Technical warranties may not extend to warranties about the functionality and quality of the software, but are likely to relate to bugs, complaints and other issues.

  • Warranties often focus on a fixed period prior to completion, for instance that there have been no significant bugs or errors in the three years up to completion.
  • Warranties may also be required about viruses, and vulnerability to viruses.
  • The greater protection here will generally be due diligence and the retention of key staff to ensure that the incoming owner can have a meaningful handover in how to maintain, support and develop the software. If the sellers are staying on, this will generally be dealt with through a separate services agreement.

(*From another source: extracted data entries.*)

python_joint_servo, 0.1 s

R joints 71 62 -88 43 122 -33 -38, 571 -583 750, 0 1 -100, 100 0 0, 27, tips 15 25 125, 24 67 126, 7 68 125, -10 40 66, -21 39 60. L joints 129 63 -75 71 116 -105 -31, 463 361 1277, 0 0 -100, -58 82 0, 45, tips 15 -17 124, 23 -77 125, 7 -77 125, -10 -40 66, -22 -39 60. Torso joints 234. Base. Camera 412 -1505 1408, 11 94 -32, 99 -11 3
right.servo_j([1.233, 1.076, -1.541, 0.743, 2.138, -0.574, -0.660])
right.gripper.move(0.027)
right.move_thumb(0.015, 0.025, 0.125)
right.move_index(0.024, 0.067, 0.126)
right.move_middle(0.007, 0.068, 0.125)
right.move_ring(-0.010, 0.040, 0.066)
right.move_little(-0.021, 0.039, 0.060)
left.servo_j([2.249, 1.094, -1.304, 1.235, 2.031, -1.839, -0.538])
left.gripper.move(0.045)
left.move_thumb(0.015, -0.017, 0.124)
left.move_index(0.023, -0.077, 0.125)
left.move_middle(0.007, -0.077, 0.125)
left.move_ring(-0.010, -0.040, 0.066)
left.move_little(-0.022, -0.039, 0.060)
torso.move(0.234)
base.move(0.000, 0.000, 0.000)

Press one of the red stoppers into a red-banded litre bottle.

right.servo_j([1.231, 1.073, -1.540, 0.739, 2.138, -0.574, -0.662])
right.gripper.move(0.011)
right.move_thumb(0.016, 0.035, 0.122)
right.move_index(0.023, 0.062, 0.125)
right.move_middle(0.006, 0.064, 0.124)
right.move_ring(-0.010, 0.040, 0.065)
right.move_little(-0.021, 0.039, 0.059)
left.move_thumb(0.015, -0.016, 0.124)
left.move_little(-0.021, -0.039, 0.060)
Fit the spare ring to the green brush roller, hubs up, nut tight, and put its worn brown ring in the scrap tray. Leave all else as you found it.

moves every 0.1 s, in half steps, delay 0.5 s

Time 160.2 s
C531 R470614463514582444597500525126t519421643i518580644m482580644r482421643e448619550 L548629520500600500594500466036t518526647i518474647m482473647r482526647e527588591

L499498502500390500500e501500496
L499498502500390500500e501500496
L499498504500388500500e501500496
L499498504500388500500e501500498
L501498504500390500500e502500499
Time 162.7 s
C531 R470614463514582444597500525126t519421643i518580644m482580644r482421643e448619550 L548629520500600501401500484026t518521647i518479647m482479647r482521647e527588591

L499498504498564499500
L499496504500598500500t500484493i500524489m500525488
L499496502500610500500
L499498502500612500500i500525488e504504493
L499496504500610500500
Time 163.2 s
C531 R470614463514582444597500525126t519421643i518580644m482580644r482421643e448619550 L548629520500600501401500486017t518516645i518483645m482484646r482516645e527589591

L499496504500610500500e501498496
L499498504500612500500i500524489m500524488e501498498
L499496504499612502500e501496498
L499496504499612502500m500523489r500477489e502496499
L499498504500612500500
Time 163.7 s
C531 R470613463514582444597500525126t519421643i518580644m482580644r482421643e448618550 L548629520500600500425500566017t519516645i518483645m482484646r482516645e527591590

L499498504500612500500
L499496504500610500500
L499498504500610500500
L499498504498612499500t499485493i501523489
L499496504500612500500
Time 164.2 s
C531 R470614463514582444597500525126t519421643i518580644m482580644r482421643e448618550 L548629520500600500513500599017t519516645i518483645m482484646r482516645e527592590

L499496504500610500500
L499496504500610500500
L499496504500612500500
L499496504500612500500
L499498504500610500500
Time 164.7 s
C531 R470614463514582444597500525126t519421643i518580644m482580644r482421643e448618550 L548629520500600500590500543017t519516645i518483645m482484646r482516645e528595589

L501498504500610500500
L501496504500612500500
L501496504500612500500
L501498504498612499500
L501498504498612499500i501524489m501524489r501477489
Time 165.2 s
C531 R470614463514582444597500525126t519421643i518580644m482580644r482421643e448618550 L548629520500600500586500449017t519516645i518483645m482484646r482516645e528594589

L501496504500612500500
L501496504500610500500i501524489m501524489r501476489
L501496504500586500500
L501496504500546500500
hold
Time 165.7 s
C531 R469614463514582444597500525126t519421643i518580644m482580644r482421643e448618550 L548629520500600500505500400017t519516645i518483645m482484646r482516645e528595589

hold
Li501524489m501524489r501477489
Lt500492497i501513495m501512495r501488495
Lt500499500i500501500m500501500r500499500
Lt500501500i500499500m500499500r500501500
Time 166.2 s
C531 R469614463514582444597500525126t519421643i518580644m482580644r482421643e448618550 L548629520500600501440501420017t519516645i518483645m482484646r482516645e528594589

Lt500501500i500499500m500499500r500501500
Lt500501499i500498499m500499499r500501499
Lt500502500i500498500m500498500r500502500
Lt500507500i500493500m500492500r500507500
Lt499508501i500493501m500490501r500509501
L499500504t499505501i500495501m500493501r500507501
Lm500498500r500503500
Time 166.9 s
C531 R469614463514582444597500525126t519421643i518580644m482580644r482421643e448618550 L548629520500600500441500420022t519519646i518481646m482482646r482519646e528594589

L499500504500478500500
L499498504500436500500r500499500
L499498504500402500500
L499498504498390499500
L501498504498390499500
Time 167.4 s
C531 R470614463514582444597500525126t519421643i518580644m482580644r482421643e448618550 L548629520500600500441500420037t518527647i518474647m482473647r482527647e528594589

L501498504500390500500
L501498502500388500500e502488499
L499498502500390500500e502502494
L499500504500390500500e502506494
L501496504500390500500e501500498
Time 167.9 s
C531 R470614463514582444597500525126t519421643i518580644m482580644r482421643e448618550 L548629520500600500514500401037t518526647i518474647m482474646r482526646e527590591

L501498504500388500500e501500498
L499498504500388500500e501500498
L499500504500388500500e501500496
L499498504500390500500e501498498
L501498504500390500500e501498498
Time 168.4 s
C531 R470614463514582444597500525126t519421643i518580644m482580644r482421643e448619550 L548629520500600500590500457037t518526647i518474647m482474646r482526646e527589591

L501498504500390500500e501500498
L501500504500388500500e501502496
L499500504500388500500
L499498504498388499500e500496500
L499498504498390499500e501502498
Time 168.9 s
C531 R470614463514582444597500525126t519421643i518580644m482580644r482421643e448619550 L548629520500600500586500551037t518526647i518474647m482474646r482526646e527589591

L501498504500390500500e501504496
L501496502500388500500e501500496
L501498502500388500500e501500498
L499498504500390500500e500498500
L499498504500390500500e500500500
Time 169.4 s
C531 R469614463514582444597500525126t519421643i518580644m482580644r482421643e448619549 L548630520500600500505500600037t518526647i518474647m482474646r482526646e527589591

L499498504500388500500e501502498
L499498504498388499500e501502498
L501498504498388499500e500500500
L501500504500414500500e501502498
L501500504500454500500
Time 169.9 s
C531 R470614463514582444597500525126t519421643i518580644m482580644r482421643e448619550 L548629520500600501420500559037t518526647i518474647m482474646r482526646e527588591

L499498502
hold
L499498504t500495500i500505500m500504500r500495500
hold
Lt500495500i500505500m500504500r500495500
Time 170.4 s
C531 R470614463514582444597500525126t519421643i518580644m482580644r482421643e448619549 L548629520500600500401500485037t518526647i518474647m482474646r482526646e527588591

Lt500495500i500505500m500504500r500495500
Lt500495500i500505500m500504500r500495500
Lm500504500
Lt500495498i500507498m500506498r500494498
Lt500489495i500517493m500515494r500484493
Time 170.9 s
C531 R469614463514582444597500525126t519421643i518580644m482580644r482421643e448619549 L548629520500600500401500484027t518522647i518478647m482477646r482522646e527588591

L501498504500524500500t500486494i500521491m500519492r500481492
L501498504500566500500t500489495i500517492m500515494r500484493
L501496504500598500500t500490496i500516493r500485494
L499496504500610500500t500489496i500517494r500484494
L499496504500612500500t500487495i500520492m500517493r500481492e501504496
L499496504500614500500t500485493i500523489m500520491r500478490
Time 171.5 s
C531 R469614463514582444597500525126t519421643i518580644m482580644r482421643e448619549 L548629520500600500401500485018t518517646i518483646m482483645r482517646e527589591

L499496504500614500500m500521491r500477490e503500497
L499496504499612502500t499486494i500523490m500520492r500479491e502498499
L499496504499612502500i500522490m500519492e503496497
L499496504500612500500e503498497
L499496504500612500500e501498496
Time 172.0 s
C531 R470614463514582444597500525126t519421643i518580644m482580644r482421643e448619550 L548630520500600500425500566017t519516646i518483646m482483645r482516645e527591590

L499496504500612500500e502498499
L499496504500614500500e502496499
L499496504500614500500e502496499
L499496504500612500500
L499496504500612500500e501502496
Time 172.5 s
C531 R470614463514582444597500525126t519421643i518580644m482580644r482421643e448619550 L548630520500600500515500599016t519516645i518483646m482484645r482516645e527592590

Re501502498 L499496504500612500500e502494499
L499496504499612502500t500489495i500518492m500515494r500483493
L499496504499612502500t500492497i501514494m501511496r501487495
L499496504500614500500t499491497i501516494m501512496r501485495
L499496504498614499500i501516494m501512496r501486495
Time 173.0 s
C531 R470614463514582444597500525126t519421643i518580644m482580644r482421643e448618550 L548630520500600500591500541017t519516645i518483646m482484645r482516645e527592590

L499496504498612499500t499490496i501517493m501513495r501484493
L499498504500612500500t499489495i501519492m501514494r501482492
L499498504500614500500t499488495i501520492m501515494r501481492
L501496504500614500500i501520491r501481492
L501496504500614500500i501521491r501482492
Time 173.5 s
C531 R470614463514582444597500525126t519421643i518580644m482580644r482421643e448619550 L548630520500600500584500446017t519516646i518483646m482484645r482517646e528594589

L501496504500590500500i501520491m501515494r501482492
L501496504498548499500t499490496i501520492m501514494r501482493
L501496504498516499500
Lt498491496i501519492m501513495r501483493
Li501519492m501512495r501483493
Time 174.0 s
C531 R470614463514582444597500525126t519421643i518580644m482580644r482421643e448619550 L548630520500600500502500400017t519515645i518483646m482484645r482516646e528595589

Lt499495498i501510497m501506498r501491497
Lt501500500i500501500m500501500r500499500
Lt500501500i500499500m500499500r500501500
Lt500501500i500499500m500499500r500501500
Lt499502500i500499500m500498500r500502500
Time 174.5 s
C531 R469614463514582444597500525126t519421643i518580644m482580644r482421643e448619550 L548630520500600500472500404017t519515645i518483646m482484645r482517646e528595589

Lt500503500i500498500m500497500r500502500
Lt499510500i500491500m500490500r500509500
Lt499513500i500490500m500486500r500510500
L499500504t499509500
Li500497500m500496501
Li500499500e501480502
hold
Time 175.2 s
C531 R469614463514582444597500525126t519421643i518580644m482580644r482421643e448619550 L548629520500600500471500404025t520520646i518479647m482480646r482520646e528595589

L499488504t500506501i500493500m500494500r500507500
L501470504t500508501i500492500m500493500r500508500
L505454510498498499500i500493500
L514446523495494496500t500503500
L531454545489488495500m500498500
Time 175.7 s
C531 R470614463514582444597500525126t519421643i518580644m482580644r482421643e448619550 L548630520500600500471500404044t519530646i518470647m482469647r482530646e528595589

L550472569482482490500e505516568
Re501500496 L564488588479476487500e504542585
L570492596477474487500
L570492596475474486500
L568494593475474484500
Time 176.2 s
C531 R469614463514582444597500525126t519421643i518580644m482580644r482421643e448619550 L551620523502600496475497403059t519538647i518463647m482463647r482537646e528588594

Ownership warranties will be quite high level and self explanatory. If any open source or third party software is incorporated into the target’s software, this needs to be clearly carved out of the ownership warranties.


Infringement warranties will relate both to existing disputes and to potential infringement.

  • Sellers should be quite comfortable in providing warranties about any disputes they have been involved in (e.g. they may be able to warrant that they have not received notice of any infringement regarding their software), but may be more cautious around providing blanket warranties that the software does not infringe any third party rights.
  • Warranties around potential infringement may be restricted by reference to the seller’s awareness. For example “To the best of the seller’s knowledge…”
  • Open source or third party software should also be carefully considered here, and may be subject to a more restricted warranty.


Contractual warranties generally focus around the content and disclosure of contracts. Due diligence can achieve more in this area than in relation to issues like ownership, so fewer warranties are usually required.

  • Unless every contract has been reviewed, buyers may request warranties that the target’s contracts do not include certain provisions (such as a change of control clause for the customer)
  • Sellers will often have to provide warranties regarding the completeness of their disclosure, for instance, they may need to warrant that they have provided every software contract worth more than a certain value.